Aos 60 anos, Jackson Antunes nascido em Carnaúba, Minas Gerais, também revela os tipos de mentiras que vem à memória: “Quando eu vou na minha terra, sempre que chego em casa aparece alguém pedindo dinheiro emprestado e não é pouco não . As pessoas te veem na TV em novela e acham que você tem muito dinheiro. Já me pediram R$ 5 milhões para comprar uma fazenda. Sabe o que eu respondi? Disse assim: “Meu amigo, não vou poder fazer isso agora, porque acabei de comprar um fazenda em Goiás que custou R$ 10 milhões. Deixa para depois, para o mês que vem”.

“O filme traz também o lado telúrico da vida. O seu Ariano - com quem tive a satisfação de conviver um pouco - era a própria poesia, a própria ternura" (Foto: Helena Barreto)

“O filme traz também o lado lúdico da vida. Ariano Suassuna, com quem tive a satisfação de conviver um pouco, era a própria poesia, a própria ternura” (Foto: Helena Barreto)

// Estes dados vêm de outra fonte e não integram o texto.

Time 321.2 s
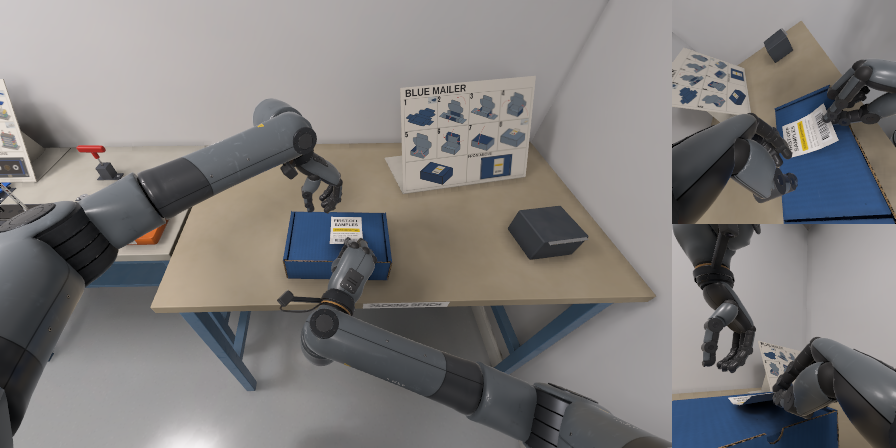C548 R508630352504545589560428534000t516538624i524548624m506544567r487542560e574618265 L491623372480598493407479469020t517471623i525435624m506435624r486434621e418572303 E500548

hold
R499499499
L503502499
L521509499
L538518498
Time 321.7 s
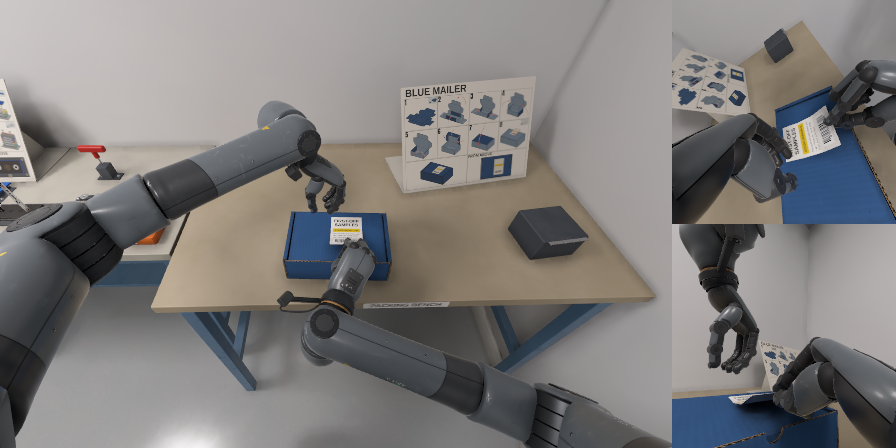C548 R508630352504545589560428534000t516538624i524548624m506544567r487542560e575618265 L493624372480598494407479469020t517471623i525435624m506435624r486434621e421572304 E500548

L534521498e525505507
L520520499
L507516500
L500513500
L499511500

Ele contou que na época em que recebeu o convite para viver o palhaço Romeu em uma das histórias do longa, havia passado por um problema de saúde. “Tinha saído de duas cirurgias e ficado 30 internado. O personagem Romeu me deu um ‘respiro de vida’. Agradeço ao Zé Belmonte e aos deuses. Dessa situação e do convite para o filme já se passaram quase três anos. Os médicos me davam 5% de chances de sobreviver. E hoje estou aqui”, relembra Jackson, que, no filme, vive um palhaço amigo do personagem de Renato Góes, Fabiano, um jovem que não acredita em nada, e que apesar do ceticismo fica intrigado quando ouve um mistério circense envolvendo a mãe (Cássia Kis) e o pai, supostamente morto há anos.

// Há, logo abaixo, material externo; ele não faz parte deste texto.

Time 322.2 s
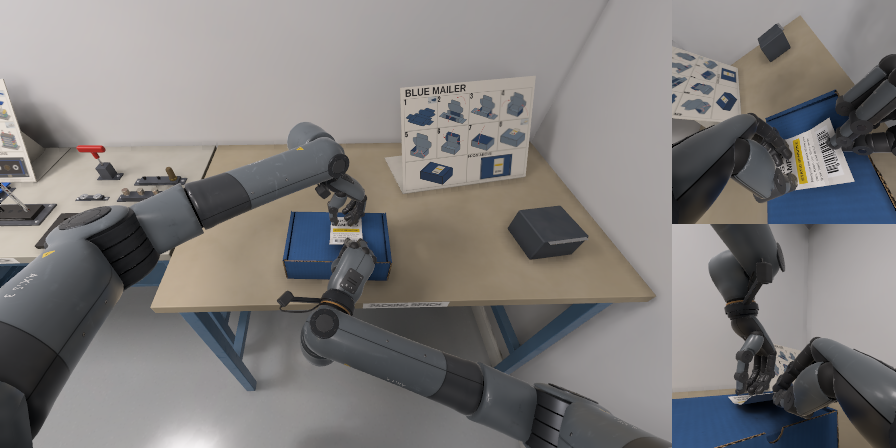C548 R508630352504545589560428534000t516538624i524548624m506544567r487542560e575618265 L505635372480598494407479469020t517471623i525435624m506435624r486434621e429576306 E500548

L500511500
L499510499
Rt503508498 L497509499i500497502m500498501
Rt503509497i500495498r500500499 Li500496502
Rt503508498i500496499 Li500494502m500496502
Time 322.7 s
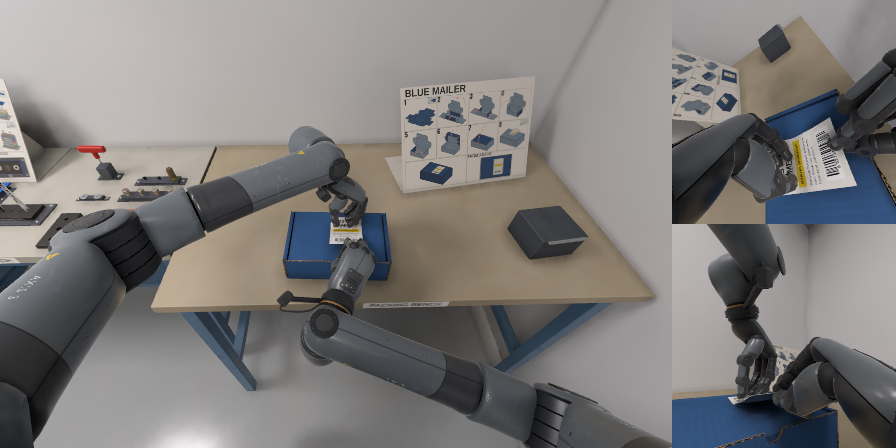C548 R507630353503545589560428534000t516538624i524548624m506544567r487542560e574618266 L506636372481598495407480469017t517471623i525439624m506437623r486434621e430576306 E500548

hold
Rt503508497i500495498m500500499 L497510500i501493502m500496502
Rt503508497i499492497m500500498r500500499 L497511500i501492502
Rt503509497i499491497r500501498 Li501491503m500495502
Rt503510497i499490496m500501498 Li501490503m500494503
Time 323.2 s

O ator compartilha ainda, que conheceu Ariano Suassuna. “O filme traz também o lado lúdico da vida. Ariano Suassuna, com quem tive a satisfação de conviver um pouco, era a própria poesia, a própria ternura. Tem uma ingenuidade gostosa neste filme. E ele é muito oportuno, especialmente neste momento e na nossa forma de ver o outro através da mentira. As mentiras podem mudar o comportamento humano, podem mudar até o rumo da humanidade. Mas, quando ela saudável, ela pode trazer esperança para o ser humano também”, diz e exalta mais uma vez a sua escolha para o papel: “O circo é muito importante na minha vida. A simplicidade do circo e do povo do circo”.